Files
pytorch/torch/csrc/distributed/rpc/py_rref.cpp
Shen Li d5b38984c8 Let RPC return FutureIValue instead of FutureMessage (#37519)
Summary:
Pull Request resolved: https://github.com/pytorch/pytorch/pull/37519

closes #37446

Currently FutureMessage is used in several places:

1. `rpc_async` returns a `FutureMessage` object and we expose it
   as `torch.distributed.rpc.Future`. From applications perspective,
   they are expecting a `py::object` instead of a `Message`, and we
   do the conversion in the `Future.wait()` pybind method.
2. RPC autograd profiler takes `FutureMessage` and installs
   callbacks to it. The profiler actually only need a `Future<T>`
   and does not care what `T` is.
3. `OwnerRRef` exposes a `getFuture()` API which returns a
   `FutureMessage`. This `FutureMessage` will be marked completed
   when the value referenced by the `OwnerRRef` is ready.
   `OwnerRRef` does not need it to be a Message type either, it
   actually creates an empty `Message` to mark the `Future`.

The above places are using `FutureMessage`, but they don't really
need a `Message`, and `Message` is a communication layer type that
applications or profiler or the RRef shouldn't be aware of.

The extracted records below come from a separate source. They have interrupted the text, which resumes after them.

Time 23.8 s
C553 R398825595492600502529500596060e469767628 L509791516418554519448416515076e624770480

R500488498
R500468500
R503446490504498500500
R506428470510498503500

Another motivation for making this change is that for async RPC
UDF #36071, we are going to allow application to call
`markCompleted` in Python. If we still use `FutureMessage`, then
in the `markCompleted` pybind function, it needs to convert the
provided `py::object` into a specific message type, which is
leaking communication layer code to pybind functions. Even if
this is doable, we will have two entities (RPC agent and pybind
Python frontend) accessing the same request callback logic. This is too messy.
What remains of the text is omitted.